Dead Packets Society-Carpe Diem
Finding value in packet captures for high speed networks > 10G
Capturing packets or sniffing them from networks with lightweight probes and monitoring tools, provides a basic level of analysis and has been one of the most common ways to detect and uncover issues on the network affecting application performance.
But is it dying off, as if it were some obscure practice like the prep-school boys of Dead Poet’s Society reading verses in a candle-lit cave in the middle of the night?
A lot of packet capture tools are still free and widely supported, but might not get to the root cause of issues as effectively as they have in the past.
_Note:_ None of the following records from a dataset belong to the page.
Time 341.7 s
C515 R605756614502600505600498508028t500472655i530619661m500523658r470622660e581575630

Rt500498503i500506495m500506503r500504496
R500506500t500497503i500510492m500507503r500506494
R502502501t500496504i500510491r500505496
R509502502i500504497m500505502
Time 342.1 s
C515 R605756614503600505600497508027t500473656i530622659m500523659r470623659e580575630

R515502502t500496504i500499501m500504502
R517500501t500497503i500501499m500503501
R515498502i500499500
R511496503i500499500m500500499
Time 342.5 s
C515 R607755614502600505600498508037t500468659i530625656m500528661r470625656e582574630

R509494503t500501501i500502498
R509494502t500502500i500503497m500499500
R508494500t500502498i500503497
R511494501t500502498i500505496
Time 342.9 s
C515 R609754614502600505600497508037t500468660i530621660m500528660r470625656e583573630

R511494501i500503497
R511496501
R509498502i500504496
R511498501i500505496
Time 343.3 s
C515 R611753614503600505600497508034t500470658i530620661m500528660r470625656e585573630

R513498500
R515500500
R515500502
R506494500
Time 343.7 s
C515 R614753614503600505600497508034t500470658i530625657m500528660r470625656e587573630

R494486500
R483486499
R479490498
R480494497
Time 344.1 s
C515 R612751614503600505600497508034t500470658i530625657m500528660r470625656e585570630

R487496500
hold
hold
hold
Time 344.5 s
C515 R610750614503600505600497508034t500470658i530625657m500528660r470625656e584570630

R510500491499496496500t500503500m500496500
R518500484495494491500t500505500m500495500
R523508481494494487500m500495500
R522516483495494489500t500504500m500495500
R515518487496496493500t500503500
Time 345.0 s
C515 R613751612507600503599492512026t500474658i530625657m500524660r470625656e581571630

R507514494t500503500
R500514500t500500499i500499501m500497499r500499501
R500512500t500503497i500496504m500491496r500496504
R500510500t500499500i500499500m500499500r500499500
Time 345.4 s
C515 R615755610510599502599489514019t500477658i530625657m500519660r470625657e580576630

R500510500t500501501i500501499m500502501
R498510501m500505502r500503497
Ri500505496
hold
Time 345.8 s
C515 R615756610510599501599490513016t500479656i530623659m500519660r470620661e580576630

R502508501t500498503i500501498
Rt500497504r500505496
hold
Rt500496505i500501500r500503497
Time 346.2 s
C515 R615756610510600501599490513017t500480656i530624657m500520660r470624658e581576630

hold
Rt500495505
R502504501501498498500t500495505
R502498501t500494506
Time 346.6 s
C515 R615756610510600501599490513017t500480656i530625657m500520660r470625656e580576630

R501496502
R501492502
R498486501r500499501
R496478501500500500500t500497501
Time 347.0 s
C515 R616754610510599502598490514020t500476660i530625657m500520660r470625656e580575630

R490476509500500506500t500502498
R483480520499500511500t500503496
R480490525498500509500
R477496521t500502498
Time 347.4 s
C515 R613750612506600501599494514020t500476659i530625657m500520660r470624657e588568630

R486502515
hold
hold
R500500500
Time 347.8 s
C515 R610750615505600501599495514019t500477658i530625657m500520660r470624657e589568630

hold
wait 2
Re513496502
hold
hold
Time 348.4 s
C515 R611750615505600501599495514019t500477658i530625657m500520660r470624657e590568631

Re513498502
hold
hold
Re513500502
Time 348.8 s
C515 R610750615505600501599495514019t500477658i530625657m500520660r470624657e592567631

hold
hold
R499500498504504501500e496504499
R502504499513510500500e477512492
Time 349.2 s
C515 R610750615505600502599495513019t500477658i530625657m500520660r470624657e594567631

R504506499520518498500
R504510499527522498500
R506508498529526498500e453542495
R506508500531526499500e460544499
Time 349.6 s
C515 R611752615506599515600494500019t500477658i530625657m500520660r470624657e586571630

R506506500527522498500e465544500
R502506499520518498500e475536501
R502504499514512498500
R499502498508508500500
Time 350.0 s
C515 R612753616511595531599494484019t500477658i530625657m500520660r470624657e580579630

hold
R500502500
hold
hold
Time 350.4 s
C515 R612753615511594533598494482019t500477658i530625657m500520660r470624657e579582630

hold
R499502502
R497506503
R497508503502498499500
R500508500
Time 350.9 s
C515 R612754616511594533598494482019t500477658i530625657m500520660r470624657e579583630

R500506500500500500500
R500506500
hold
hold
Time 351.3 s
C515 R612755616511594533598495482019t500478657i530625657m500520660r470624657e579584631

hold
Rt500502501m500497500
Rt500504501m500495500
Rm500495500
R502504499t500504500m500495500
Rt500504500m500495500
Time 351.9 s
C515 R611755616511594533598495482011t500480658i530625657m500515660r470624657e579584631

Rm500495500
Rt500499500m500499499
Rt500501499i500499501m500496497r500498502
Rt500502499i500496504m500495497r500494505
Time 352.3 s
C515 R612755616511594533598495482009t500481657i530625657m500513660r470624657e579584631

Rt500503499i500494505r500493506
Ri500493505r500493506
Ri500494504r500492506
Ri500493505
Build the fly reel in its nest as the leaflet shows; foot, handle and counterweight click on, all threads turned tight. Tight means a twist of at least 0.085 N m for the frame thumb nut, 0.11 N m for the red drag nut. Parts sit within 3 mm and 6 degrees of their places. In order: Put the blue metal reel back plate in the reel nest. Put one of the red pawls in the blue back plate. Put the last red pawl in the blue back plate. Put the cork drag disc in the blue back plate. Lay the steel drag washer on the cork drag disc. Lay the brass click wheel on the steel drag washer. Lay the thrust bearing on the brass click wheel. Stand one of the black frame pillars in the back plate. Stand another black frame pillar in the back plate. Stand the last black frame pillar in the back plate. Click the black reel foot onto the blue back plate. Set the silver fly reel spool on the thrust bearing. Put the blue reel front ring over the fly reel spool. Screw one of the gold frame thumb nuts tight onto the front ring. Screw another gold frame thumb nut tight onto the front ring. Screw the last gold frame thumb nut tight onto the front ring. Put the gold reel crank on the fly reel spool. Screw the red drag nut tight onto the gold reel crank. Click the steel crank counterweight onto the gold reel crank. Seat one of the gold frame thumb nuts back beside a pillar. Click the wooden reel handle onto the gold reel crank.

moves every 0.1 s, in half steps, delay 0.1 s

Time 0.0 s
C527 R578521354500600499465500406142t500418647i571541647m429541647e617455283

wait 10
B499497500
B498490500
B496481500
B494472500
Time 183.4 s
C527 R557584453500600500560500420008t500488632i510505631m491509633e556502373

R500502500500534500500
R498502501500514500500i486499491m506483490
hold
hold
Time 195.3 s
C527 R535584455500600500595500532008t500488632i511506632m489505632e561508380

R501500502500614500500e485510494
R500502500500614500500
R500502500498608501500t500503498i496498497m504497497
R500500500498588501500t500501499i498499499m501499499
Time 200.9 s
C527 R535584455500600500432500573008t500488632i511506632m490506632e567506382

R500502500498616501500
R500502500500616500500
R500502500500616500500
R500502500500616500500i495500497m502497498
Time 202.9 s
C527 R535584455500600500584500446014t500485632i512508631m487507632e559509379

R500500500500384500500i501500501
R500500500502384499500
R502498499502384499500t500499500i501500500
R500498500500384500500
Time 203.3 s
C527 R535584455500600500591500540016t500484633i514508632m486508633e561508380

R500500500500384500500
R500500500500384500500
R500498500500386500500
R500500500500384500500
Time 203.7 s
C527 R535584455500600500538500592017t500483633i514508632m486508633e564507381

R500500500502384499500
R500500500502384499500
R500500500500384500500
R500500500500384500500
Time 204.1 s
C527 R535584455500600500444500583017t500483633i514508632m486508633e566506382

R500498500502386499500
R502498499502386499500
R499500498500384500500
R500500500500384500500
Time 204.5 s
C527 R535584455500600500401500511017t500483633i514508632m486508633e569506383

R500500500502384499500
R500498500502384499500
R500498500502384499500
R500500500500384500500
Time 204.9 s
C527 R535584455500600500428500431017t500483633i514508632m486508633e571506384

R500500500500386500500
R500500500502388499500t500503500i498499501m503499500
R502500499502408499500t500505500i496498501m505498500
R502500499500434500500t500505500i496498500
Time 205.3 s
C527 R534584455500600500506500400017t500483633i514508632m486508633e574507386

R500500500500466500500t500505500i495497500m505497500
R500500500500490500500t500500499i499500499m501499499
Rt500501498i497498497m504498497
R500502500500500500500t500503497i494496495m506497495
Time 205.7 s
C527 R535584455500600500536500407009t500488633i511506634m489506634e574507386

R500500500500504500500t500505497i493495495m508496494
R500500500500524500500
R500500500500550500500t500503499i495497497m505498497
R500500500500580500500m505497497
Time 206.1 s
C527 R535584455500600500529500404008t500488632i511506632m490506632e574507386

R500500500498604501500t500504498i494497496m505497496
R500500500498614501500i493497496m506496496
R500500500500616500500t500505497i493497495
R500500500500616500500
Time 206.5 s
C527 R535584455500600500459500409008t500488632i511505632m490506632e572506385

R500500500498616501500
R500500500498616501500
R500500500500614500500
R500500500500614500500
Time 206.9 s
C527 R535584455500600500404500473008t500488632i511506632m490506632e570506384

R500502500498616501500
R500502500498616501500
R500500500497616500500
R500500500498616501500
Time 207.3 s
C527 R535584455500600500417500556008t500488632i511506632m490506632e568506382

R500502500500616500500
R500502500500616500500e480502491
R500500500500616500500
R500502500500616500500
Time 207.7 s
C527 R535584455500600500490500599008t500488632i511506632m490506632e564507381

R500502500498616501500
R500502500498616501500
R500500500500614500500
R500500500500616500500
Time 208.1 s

The packet capture challenge in today’s high speed networks
What’s changing rapidly is the ability to do high speed packet capture in today’s complex physical and virtual network architectures.
Then, being able to store the packets effectively, and sifting through the volumes of data from 10G—now 40G—and 100G lines now looming on the horizon with any kind of fidelity is definitely the way of the future. That’s if you believe that packets don’t lie as most people do. Basically, you can find out anything that happened on the network if you have the packets. Is it worth it?
Traditional packet capture tools cannot keep up unless you know exactly where to look. In today’s high speed networks, it would be like using a scalpel to cut down a tree. What you really need is a chainsaw to get the tree down first and if you’re looking for more precision, then you’d use a scalpel. Even seconds of packet capture can generate millions of packets that will be meaningless unless you can get to the packets you need quickly.
A funnel approach
So the key is using a funnel approach—that is, starting with the bigger picture of user experience and response times from a combination of flow data and passive monitoring on taps or SPAN ports. You then can find out if you have specific users, links, or applications that are consuming more bandwidth and crowding out others. For the delays, you can decode the TCP IP conversations to provide the composition of delay. For example, server delay, retransmission delay, connection setup delay, and payload transfer delay will help you decide where to look. As you work down the funnel, you’ll determine where to look and to figure out where to capture and analyze what’s going on at the packet level.
One example is during microbursts from high frequency transactions, such as when market data is released for financial trading institutions that rely on being able to trade at very high speeds and frequencies based on this data. In this case, you find that trades are not being executed as expected but bandwidth utilization from flows and TCP/IP conversations does not look like anything is wrong. That’s when the packet capture comes in and if you can drill down to your packet capture engine and then view the packets that will show the microbursts at millisecond levels. You’ll find out quickly if you need to upgrade your multiple 40G links to a 100G link when you see a wall of saturation where trading has stopped, as shown in the following figure.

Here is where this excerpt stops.